La Marchesa llevaba tan lejos su puesta en escena que en una ocasión estuvo a punto de electrocutarse. Enfervorecida por su sentido del espectáculo, se empeñó en hacer acto de presencia en la fiesta de un amigo vestida como un san Sebastián electrificado con saetas y estrellas. El montaje le llevó un día entero de trajín con un equipo de 30 personas. Y tendría que haberse encendido a cada paso. Pero acabó en una descarga de enésimos voltios que le achicharró la cabellera y la obligó a perderse el sarao. Tuvo que guardar cama varios días.
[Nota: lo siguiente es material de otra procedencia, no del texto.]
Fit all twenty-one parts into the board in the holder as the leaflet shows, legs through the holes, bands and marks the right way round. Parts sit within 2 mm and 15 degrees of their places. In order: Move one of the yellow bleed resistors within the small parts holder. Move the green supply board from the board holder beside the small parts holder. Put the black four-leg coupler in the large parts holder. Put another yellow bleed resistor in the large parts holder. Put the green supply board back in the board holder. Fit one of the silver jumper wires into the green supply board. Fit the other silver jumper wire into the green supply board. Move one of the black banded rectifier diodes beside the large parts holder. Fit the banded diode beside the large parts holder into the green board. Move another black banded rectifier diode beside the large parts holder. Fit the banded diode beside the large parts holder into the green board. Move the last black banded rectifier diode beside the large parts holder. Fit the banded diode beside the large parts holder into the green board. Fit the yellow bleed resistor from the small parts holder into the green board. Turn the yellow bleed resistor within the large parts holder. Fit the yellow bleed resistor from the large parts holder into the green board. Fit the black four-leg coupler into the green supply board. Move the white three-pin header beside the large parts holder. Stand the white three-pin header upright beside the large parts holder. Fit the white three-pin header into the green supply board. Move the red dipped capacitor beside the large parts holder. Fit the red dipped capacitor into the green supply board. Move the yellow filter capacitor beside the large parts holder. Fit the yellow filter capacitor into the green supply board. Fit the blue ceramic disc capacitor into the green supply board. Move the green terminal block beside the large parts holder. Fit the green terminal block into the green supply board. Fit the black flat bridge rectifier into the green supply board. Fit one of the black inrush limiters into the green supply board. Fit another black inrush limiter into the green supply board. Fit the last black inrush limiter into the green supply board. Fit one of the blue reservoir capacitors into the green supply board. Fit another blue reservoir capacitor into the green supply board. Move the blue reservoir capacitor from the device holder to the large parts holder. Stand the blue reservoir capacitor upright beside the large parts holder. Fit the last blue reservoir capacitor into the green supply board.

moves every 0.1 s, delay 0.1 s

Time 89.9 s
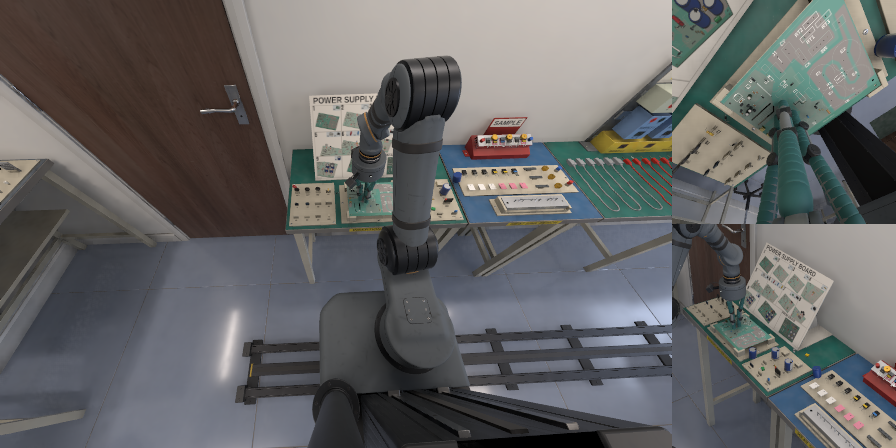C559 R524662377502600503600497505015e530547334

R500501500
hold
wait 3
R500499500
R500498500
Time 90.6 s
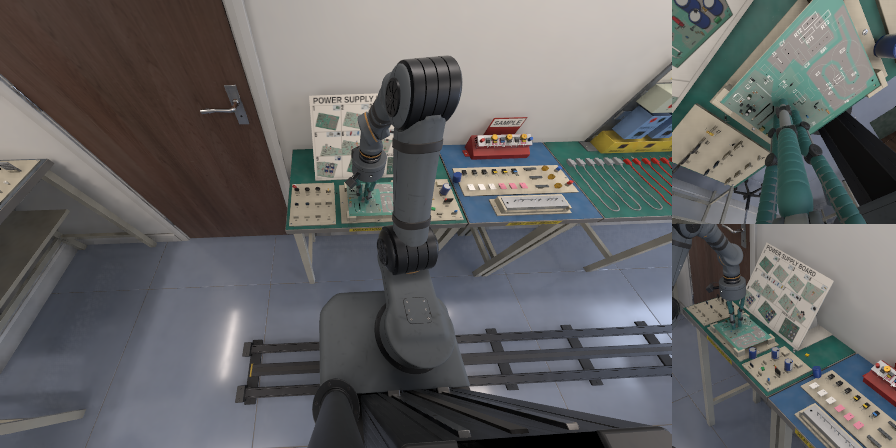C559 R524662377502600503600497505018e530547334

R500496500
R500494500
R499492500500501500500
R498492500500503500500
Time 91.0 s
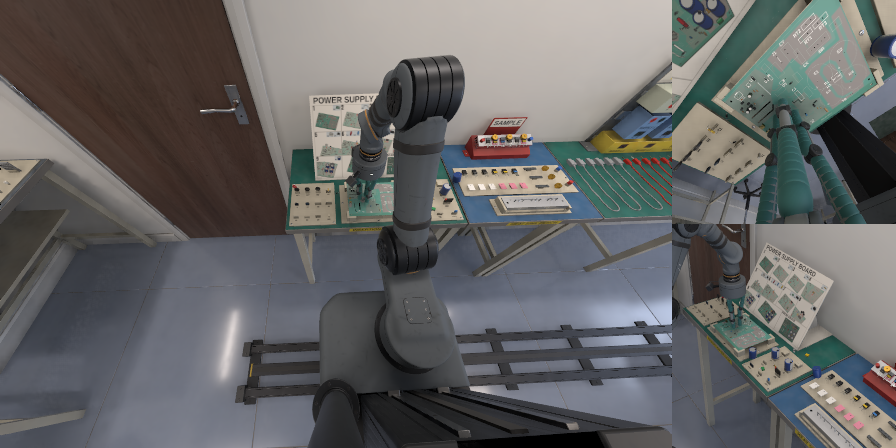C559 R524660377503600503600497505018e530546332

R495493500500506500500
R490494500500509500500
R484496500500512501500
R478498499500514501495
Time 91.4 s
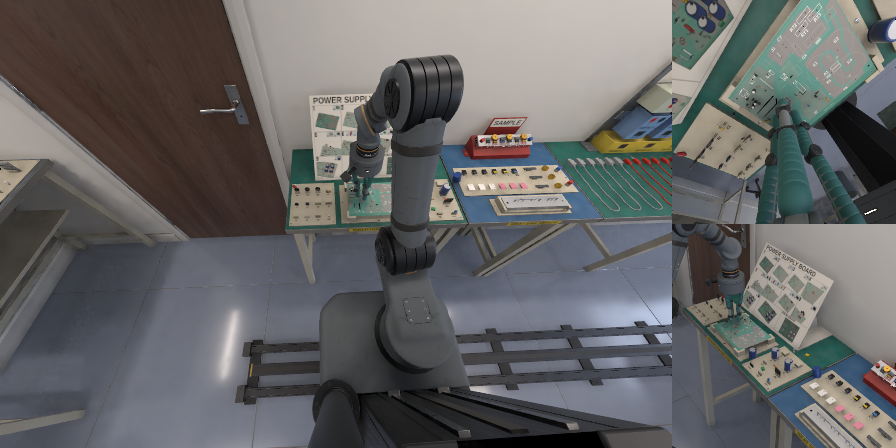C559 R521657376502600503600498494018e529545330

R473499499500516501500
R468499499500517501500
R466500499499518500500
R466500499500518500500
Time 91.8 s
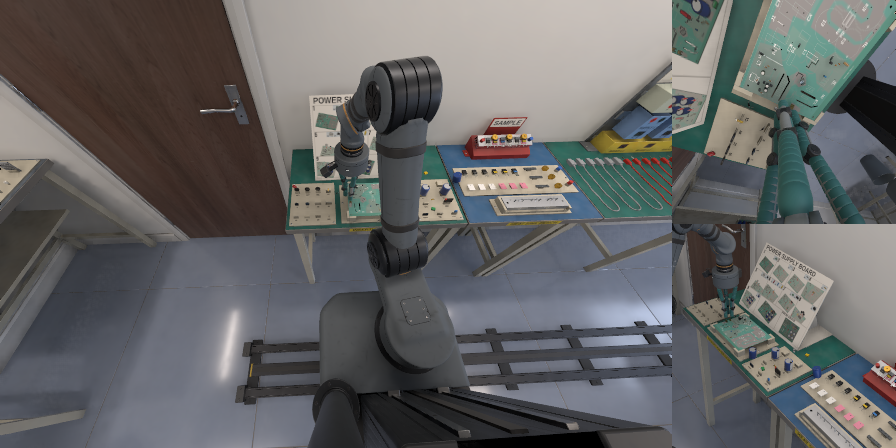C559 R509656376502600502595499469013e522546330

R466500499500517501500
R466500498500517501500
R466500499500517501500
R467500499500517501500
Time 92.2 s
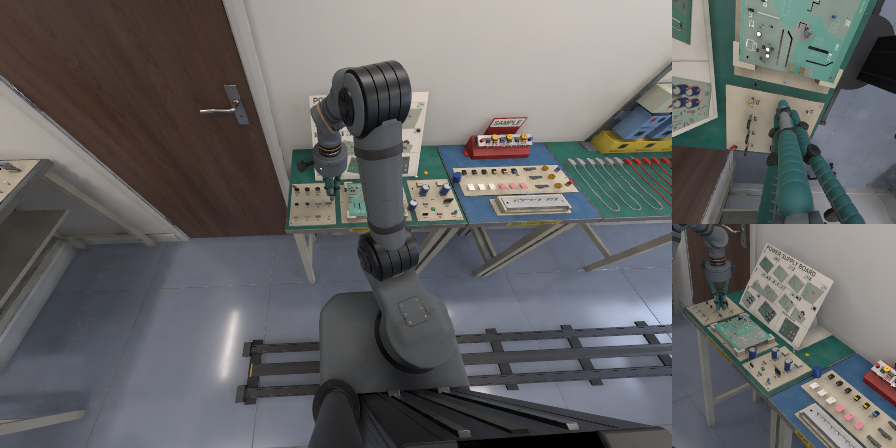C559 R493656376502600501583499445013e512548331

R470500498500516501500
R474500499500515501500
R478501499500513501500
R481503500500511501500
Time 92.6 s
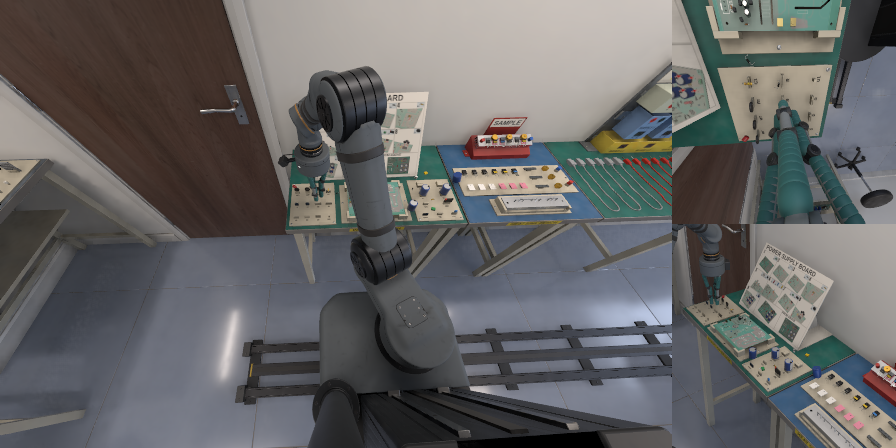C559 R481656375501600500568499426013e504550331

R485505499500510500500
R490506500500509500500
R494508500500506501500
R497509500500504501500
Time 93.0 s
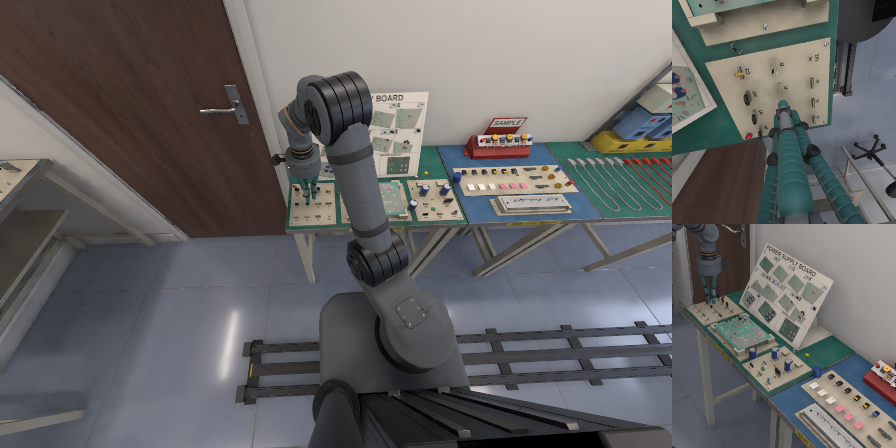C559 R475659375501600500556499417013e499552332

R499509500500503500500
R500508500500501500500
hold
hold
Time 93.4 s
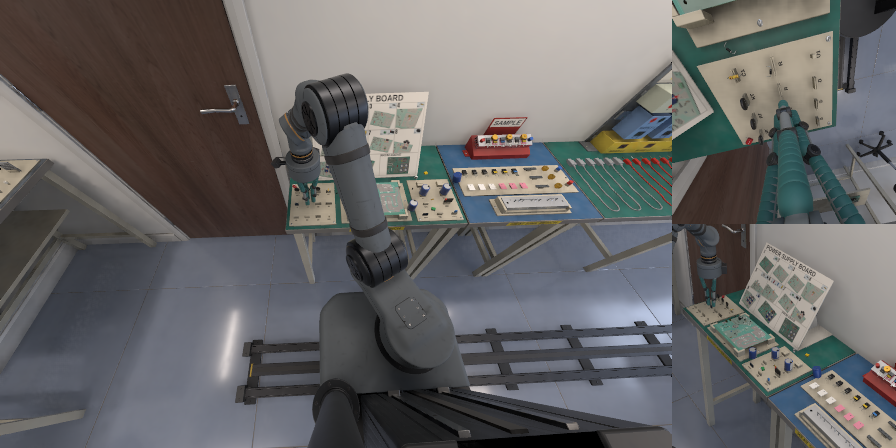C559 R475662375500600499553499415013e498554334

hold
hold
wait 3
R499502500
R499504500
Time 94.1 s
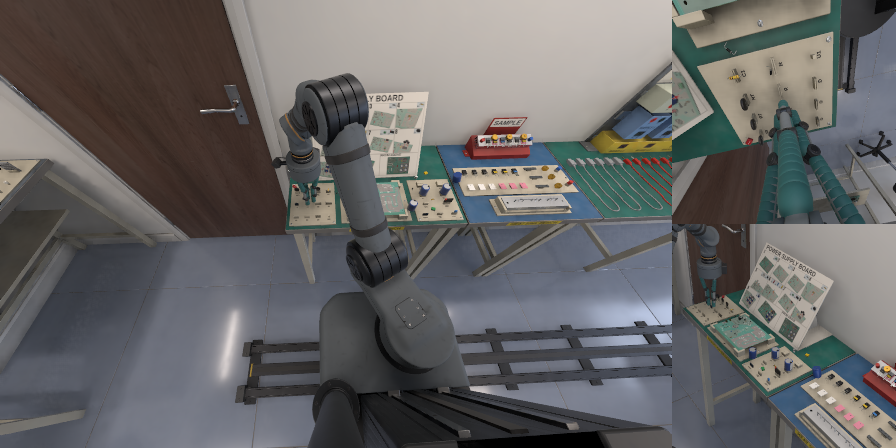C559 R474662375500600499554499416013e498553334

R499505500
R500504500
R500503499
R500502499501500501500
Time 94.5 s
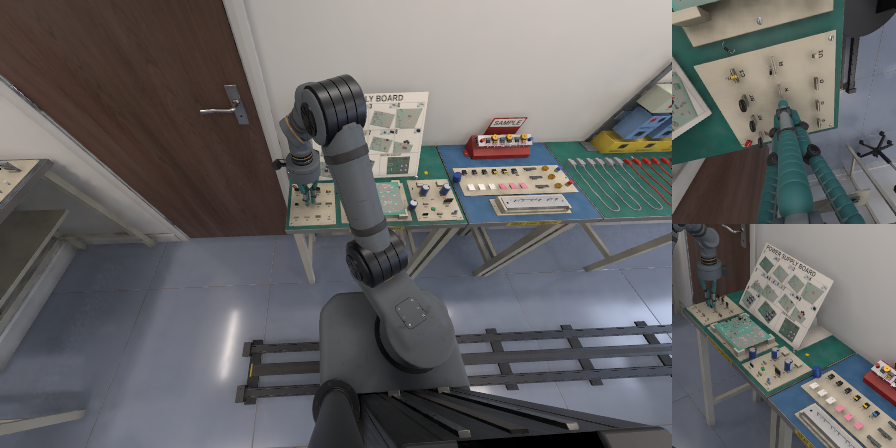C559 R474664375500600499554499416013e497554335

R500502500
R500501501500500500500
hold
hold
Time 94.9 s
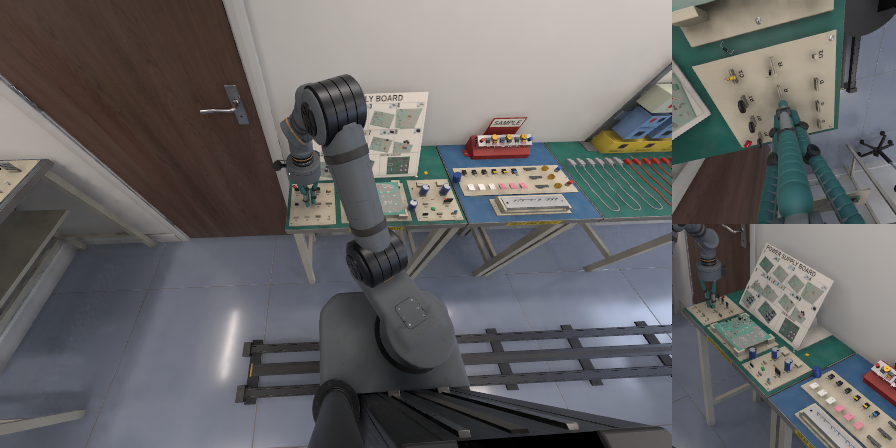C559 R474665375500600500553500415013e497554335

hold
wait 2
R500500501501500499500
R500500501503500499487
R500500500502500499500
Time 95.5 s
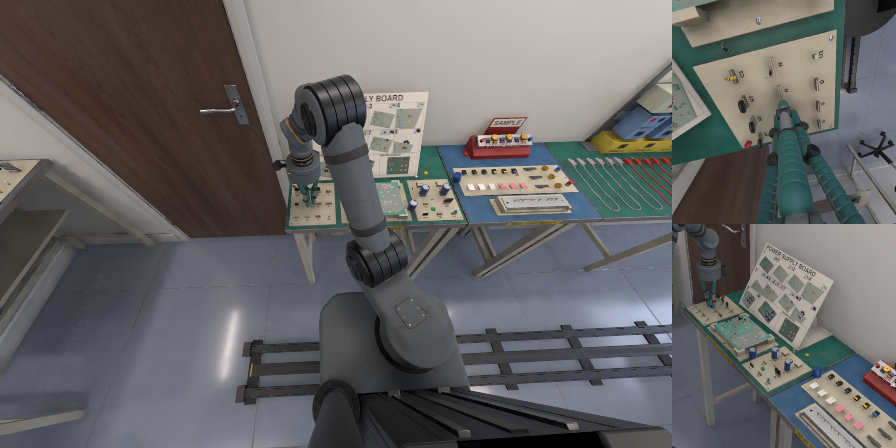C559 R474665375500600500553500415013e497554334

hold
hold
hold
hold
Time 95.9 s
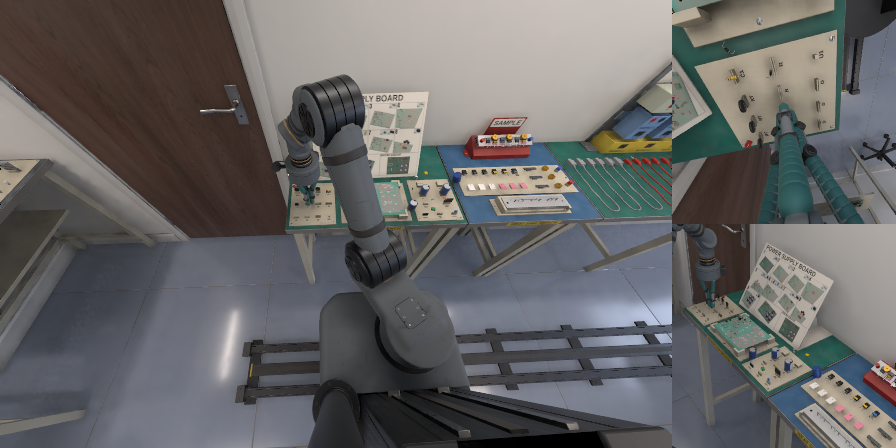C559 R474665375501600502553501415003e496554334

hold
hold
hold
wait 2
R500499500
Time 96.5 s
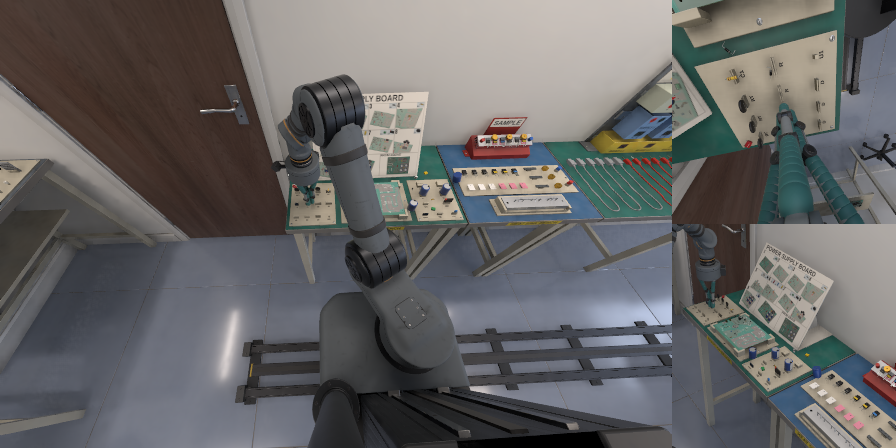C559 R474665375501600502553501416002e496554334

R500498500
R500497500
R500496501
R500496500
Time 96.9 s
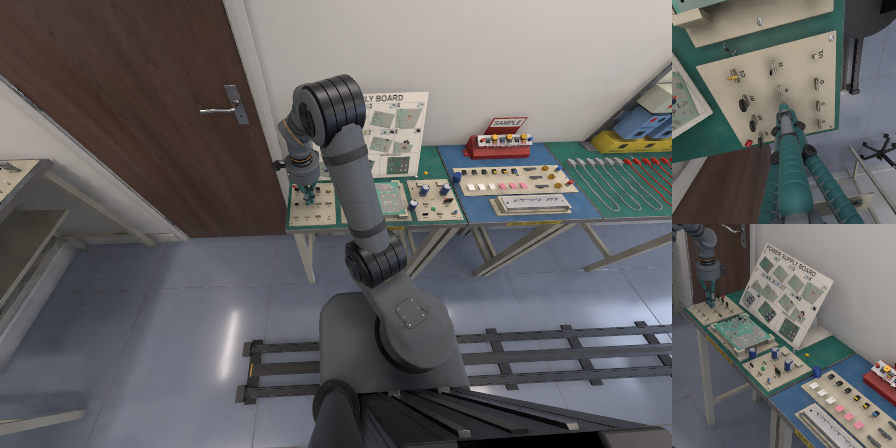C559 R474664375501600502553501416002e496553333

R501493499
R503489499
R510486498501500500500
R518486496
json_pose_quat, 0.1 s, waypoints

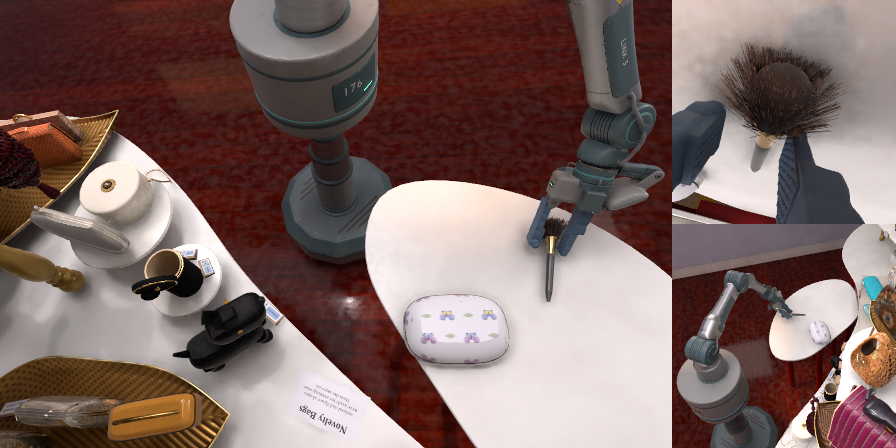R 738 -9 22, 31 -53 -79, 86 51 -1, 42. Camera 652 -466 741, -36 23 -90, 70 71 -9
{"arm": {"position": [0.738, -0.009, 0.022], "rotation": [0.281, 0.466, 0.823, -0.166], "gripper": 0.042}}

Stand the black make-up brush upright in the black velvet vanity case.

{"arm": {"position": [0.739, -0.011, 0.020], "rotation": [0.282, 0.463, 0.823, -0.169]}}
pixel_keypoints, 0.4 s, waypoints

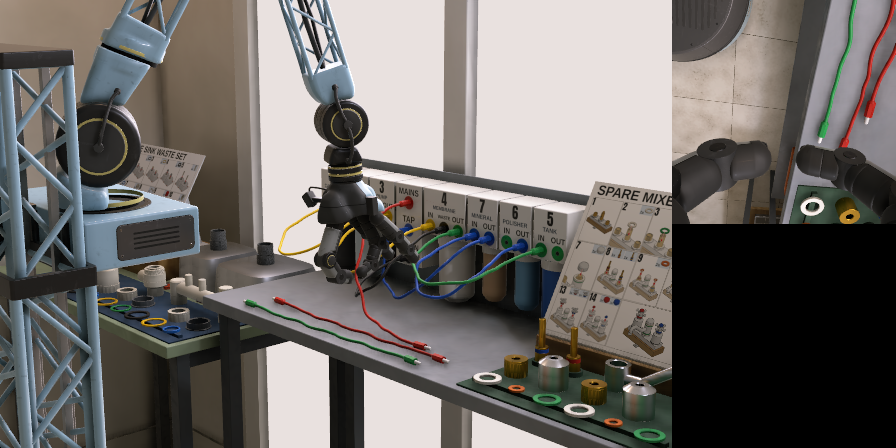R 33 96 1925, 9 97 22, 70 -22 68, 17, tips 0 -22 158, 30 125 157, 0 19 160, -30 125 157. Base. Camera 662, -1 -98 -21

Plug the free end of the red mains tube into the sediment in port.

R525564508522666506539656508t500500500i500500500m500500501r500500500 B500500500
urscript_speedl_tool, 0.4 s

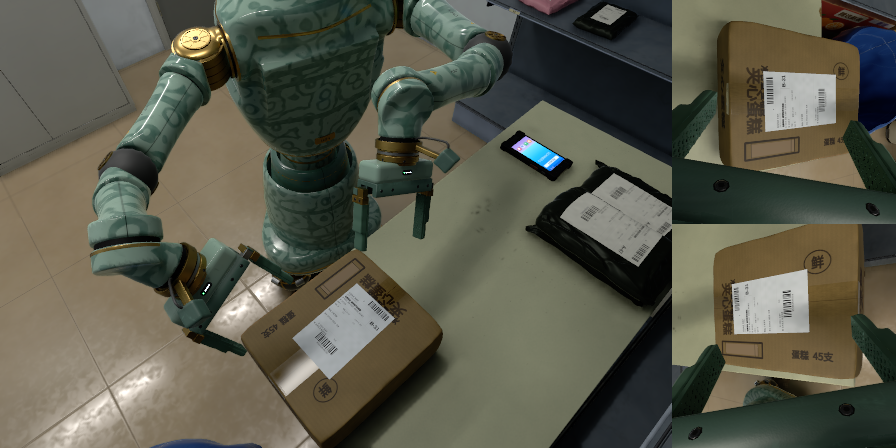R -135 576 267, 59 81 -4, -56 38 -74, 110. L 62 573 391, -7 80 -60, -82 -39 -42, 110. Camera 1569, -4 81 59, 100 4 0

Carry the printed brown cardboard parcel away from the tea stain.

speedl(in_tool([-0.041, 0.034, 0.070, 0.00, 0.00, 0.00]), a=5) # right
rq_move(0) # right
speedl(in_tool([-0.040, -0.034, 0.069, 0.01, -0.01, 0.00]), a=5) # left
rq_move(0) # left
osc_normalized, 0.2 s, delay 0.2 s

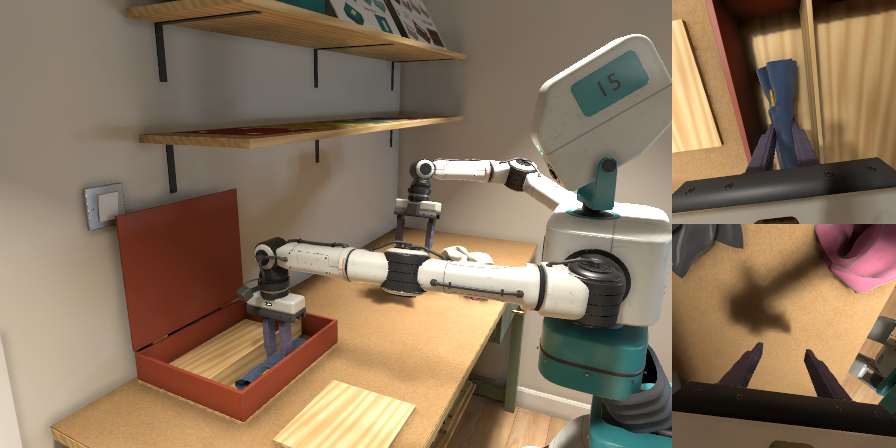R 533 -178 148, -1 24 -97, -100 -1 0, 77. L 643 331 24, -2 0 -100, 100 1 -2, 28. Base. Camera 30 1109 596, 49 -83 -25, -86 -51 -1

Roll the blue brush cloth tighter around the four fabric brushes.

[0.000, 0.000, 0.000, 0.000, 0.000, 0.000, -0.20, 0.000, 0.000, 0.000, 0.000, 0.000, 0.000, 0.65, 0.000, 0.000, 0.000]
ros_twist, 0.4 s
Inmortalizada en los lienzos de Zuloaga y Boldini, en las fotografías de Man Ray, en los diarios de Compton Mackenzie y en las novelas de Michel Georges-Michel y Gabriele D'Anunzio, su amante más estable, Luisa Casati se atrevió con todo. Y eso en unos tiempos de vanguardias en los que era difícil sorprender porque vivió rodeada de contemporáneos y camaradas casi tan audaces como ella: Jean Cocteau, Picasso, Diaghilev, Marinetti... Solo casi porque era imposible superar a una Marchesa que se paseaba magnífica por las calles de las capitales europeas acompañada de siervos con antorchas y precedida de dos magníficos guepardos sujetos por cadenas de oro.

Como alguien a quien la fortuna le ha venido dado desde la cuna, la marquesa nunca entendió la medida de las cosas ni el valor del dinero. Para bien y para mal. Para ella y para los demás. Igual pagaba a un gondolero con una pulsera de diamantes porque no llevaba suelto que se instalaba en casa de un conocido indefinidamente y se convertía en ese huésped gorrón y maldito del que no había forma humana de librarse.

Le sucedió al médico privado de la reina de Suecia, Alex Munthe, dueño de la mítica Villa San Michele, en Capri. Allí acudió Casati con su séquito de animales, criados y adláteres para lo que parecía una visita fugaz que se alargó durante dos años. Los consiguientes gastos desproporcionados que la marquesa generaba por sus impresionantes fiestas fueron fuente de desesperación para alguien tan minimalista como Munthe.

El dispendio absoluto que fue su vida le pasó factura en los años 30. No solo se esfumó su herencia millonaria. A principios de la década, la Marchesa había acumulado una deuda que superaba la entonces ya escalofriante cantidad de 25 millones de dólares. Le debía dinero a todo el mundo, incluida Coco Chanel. No le quedó más remedio que salir huyendo, poner unas olas de mar de por medio y exiliarse en una isla de brumas y humedades malsanas.

Sus últimos años los malvivió en el último piso de la que una vez fuera la casa del poeta Byron en Londres. Como ella, el edificio, antaño glorioso, había perdido su esplendor y, repartido en minúsculos apartamentos de mala muerte, daba cobijo a sus fantasías de tiempos mejores. Allí la iba a buscar Cecil Beaton para sacarla a pasear, invitarla a comer y llevarla ante la chimenea bien pertrechada de su propia casa.

La marquesa murió de un infarto a los 76 y la hornacina florida sobre su tumba en el viejo cementerio de Brompton no hace honor a sus magníficas extravagancias. Menos mal que bajo ella descansa enfundada en su impertérrito vestido negro de terciopelo y su abrigo de piel de leopardo, junto al perro pequinés disecado que fue su única compañía en las tristes décadas finales.